Recensé : Ilana Löwy, Preventive Strikes : Women, Precancer, and Prophylactic Surgery, The Johns Hopkins University Press, Baltimore, 2010.

Le 14 mai 2013, une actrice connue dans le monde entier, Angelina Jolie, annonce dans une tribune du New York Times qu’elle s’est soumise à une mastectomie bilatérale (ablation des deux seins) dans le but de prévenir la survenue du cancer du sein. Elle justifie cette décision par le fait qu’elle était porteuse d’une prédiposition héréditaire à cette maladie. L’existence de sa prédisposition lui a été suggérée par des antécédents médicaux dans sa famille, et ensuite confirmée par un test génétique auquel elle s’est volontairement soumise, le test des mutations des gènes BRCA 1 et 2 (pour BReast CAncer, cancer du sein). Par la publicité donnée à ses choix médicaux, elle explique vouloir sensibiliser les femmes au fait que le dépistage génétique et la mastectomie préventive sont des options envisageables, dont on ne doit avoir ni honte ni peur. Reconnaissant à chaque femme la liberté de choisir comment confronter la question difficile de la prévention du cancer, en fonction de situations personnelles toutes uniques, l’actrice décrit comment elle-même a pu être rassurée par l’opération : elle se dit désormais qu’elle pourra assurer une présence maternelle auprès de ses enfants sans risquer d’être emportée prématurément par la maladie.

La prise de position d’Angelina Jolie a bénéficié d’une médiatisation très importante, avec des commentaires vantant la responsabilité d’une mère envers ses enfants, et le courage d’une femme qui a tenu à montrer qu’elle n’était pas moins femme suite à son opération. La médiatisation s’est nourrie du fait que le cancer est aujourd’hui l’une des maladies qui inspire le plus de craintes, à l’image de la syphilis, il y a un siècle. On peut imaginer que la décision de l’actrice inspirera d’autres femmes à suivre la même voie, et à opter pour la mastectomie préventive. Il n’est d’ailleurs pas fortuit que le jour même de la publication de l’article de Jolie, l’action de la société Myriad Genetics, qui détient le monopole américain des tests BRCA, ait atteint son plus haut niveau en plusieurs années, signe d’une confiance des investisseurs.

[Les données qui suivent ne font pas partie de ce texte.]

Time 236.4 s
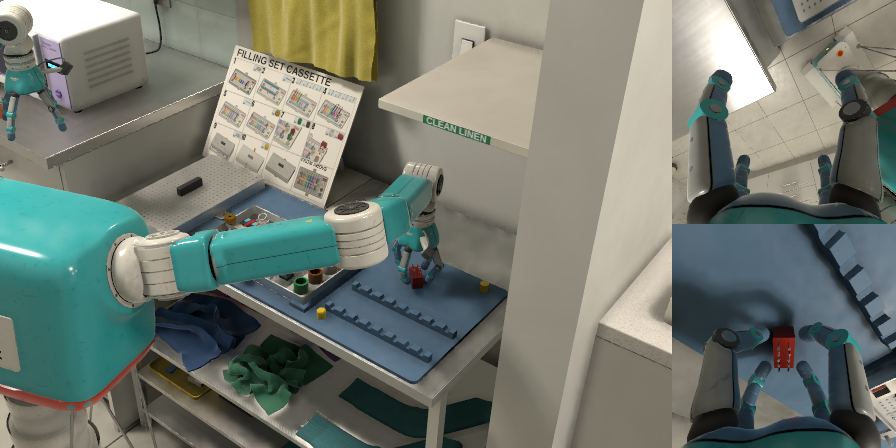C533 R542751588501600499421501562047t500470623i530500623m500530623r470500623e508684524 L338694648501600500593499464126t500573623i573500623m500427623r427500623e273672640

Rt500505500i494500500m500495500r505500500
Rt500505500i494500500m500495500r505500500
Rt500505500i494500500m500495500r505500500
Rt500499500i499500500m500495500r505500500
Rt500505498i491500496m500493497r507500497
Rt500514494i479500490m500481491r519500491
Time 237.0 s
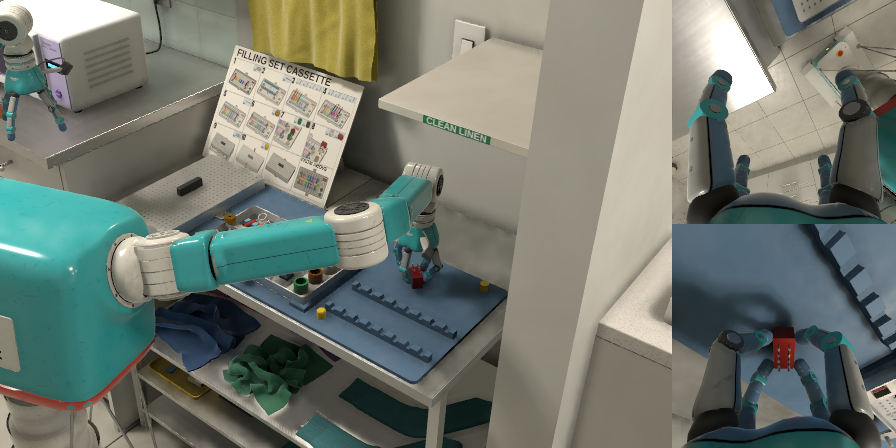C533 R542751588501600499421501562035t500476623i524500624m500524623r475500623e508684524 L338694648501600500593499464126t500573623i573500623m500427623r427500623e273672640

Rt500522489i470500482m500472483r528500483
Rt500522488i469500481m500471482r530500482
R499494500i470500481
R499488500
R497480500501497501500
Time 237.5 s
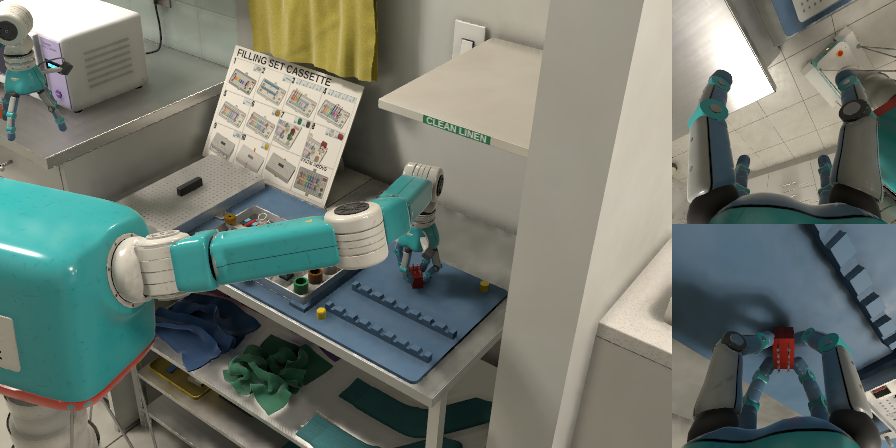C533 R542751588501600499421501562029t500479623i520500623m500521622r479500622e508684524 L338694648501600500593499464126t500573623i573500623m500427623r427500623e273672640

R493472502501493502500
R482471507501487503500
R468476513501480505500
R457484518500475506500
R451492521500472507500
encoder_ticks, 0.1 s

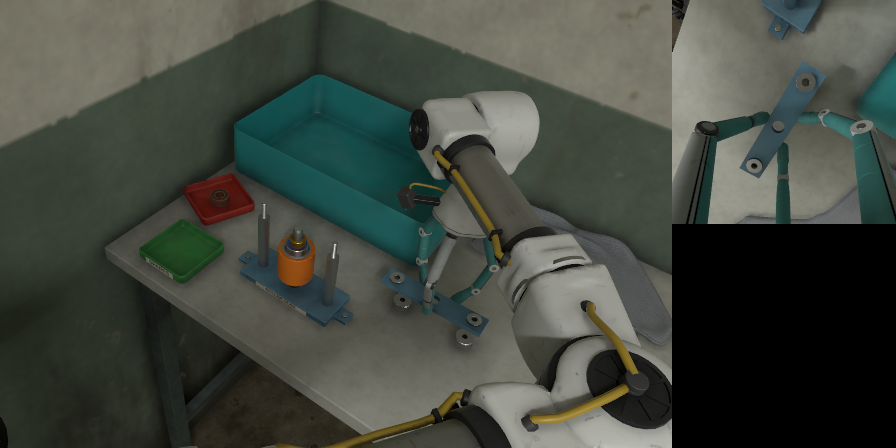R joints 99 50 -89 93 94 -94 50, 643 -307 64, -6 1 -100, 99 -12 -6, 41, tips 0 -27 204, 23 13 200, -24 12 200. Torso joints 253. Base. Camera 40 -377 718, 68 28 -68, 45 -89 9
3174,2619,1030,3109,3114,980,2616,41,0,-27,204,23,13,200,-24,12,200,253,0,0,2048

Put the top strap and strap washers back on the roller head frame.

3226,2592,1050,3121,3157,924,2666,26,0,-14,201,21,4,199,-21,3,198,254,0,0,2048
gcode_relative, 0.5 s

L’affaire pose néanmoins question. Se basant sur la seule notion abstraite de « prédiposition héréditaire », validée par des procédures génétiques qui existent depuis moins de vingt ans, une femme bien portante a choisi de se soumettre à une chirurgie particulièrement lourde et mutilante afin d’empêcher que survienne une maladie qu’elle avait un risque de contracter, mais également une chance de ne jamais contracter. L’histoire d’Angelina Jolie, comme celle de milliers d’autres femmes confrontées aux dilemmes engendrés par le dépistage et la prévention du cancer du sein, n’est pas simplement celle d’une succession de choix individuels basés sur des calculs qui se veulent rationnels. C’est ce que permet de comprendre le livre Preventive Strikes : Women, Precancer and Prophylactic Surgery, publié par la sociologue et historienne des sciences Ilana Löwy en 2010, et récompensé en 2011 par le prix de l’Association européenne pour l’histoire de la médecine et de la santé (EAHMH). L’ouvrage retrace l’histoire du diagnostic, du dépistage et de la prévention du cancer du sein en montrant la place centrale que cette maladie a occupée dans les discours et les pratiques autour du cancer.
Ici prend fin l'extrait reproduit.